We want information professionals to define and adopt a self-regulation code for LGBTQI matters, as has already been done for minors and ethnic minorities in the Treviso and Rome Charters.

We want Italy to become a protagonist in the field of human rights defense in the world, giving maximum support to the work of the UN for the decriminalization of homosexuality and for the universal abolition of the death penalty, remembering that in some countries it is also foreseen for the crimes of homosexuality and transsexuality.

We want Italy to fully implement European Directive 85 of 2005 and international standards regarding refugee status for people persecuted in their home countries because of their sexual orientation and gender identity.

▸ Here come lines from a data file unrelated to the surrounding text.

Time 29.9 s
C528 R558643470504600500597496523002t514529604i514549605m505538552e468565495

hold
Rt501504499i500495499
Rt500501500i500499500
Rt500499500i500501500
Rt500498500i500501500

We want Italian Regions and Municipalities to guarantee equal conditions regarding the interventions and services implemented, within their sphere of competence, removing any discrimination deriving from sexual orientation and gender identity which, therefore, leads to the impossibility of accessing full citizenship for LGBTQI people (with particular reference to healthcare, economic assistance, and housing assistance).

We also want local authorities to promote proper information and awareness about sexually transmitted diseases and to increase funding for organizations that provide care and assistance to people living with HIV and AIDS.

We want local authorities to provide spaces and opportunities for gathering, information, and awareness of LGBTQI culture, encouraging diverse cultural expressions, including through financial support.